Welcome to our travel blog. We are Tabitha and Nic. In 2011 we 'retired' in our early 40s and set off to travel the world. We spent our first year in South America and have been lucky enough to make two trips to Antarctica.

Our blog is a record of our travels, thoughts and experiences. It is not a guide book, but we do include some tips and information, so we hope that you may find it useful if you are planning to visit somewhere we have been. Or you may just find it interesting as a bit of armchair travel.

Thursday, January 24, 2013

Havana - cars, cigars, chocolates and crafts

For our remaining three days in Havana, we reverted to wandering the streets and sitting in cafes.  For us, the charm of Havana is not in the museums, but rather in walking along and seeing the crumbling but still beautiful buildings, the falling apart but fabulous cars and the times-gone-by but still trading counter shops.

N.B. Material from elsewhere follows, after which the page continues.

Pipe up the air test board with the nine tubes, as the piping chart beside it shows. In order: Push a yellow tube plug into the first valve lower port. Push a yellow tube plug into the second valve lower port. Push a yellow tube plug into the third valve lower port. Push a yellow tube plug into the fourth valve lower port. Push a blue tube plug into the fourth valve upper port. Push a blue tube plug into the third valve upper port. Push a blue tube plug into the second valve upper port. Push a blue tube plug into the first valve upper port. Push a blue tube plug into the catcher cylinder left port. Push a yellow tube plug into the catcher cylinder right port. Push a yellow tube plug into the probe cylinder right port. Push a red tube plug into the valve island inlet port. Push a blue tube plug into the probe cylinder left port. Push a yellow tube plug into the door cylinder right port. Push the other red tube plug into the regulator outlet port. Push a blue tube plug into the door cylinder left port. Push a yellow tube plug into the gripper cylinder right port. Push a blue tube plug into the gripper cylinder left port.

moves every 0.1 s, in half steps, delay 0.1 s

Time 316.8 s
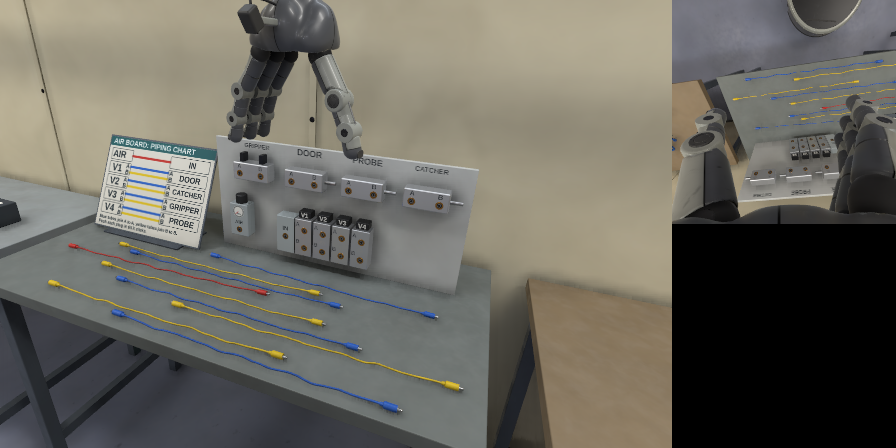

Vintage they may be, but most at least are still vibrant in their way.

The evidence of a once very wealthy society is all around, and it is fascinating, sad and yet oddly reassuring to see how little those symbols of wealth have  been so little cared for over time.

I am very glad that they are now working to preserve the architecture that is here but the reality is, had the country continued to develop and build during these post revolution years, many of these lovely building would be long since gone.

Similarly had there not been restrictions on the import and sale of vehicles, Cuba would not have the many Cadillacs, Pontiacs and other vintage cars that we see today.  We were concerned that with restrictions being relaxed, these old cars would be sold to dealers from the States and Europe and replaced by the more efficient but soulless new cars.

Happily, we heard that the UNESCO status recognises that these cars are a part of Cuba's heritage now, and protects them as well as the buildings.

But even we couldn't resist one museum - the museum of chocolate!  Not that it is really a museum.  It is really a cafe and shop,  where you can watch them make the chocolates and see a few cabinets with old chocolate moulds and other paraphanalia.  But the chocolate was quite tasty, so we weren't complaining.

Then of course even as non smokers like us, you can't come to Cuba without visiting a cigar factory.  We had tried the one in Santa Clara, but that was no longer doing tours, so we figured we'd go to the one here.  Except that was closed too.

But at least here there was a lady sat at a workstation in the corner of the shop making the cigars for the benefit of we tourists.  So we did get to see the process and it didn't cost us anything.

We also made it to the Almacenes de San Jose craft market where we spent some hours looking around at the multitude of paintings of old cars.  These are of course slightly kitsch, but I do like them, and we spent some time considering them before finally deciding we don't currently have any walls, and by the time we do again, we will have far too many pictures and photos for this one to get put up.  So instead, I bought a colorful paper mâché boot and Nic bought a Che Guevara wallet, partly because he needed a wallet, and partly because he liked the irony of it.
Beyond that we spent some time in a few bars and restaurants, often with a few rum based drinks and some (usually welcome) musical entertainment. Three places that didn't have any live music, but which we rather liked were La Imprenta, Palador Doña Blanquita and El Chanchullero.

The first, La Imprenta, was a state run restaurant, which was something of a surprise as unlike most, it was really rather slick.  The food was great, they had some good wines, it was good value and the service was impeccable, but the more remarkable thing was the design.  It was an old print works building, and the decor was built around that.  The seats and tables were all carved wooden typeset letters, there were old bits of printing machinery, and many other interesting, slightly unusual, and yet still tasteful touches.  Something of a surprise really.

The second , Palador Doña Blanquita, was not state run, but rather a small restaurant on the second floor of an anonymous looking building.  The food was good, and there was a nice view across the Prado, but what amused us here was that this is so clearly  a place that someone has opened where they live.  We could tell this because at the room at the back we could clearly see the old mum asleep on the sofa.

And the last, El Chanchullero, was a lovely but tiny little bar on Plaza del Christo.  It made great cocktails and although we didn't eat here the food did look good.  But the interesting element for us was that it was very different to what we had come to expect in Cuba.  It had excellent quirky decoration, including a tiny shrine inside and was very simple and cosy.  It was the sort of place that would have gone into whatever city we were in.

Perhaps it seems wrong that some of the places that appeal to us are those that are less traditional.  We do like to go to the traditional places, but we quite like to see what is new about a place as well.

Sometimes as a tourist it can feel like all of the traditional things are a bit false - done for the tourist market rather than because it is what they would still choose to do.

They are still interesting and can tell you a lot about a place's past, but we like to mix in a bit of the more modern culture too, and perhaps get to learn a bit about where the country and it's people are going rather than just where they have already been.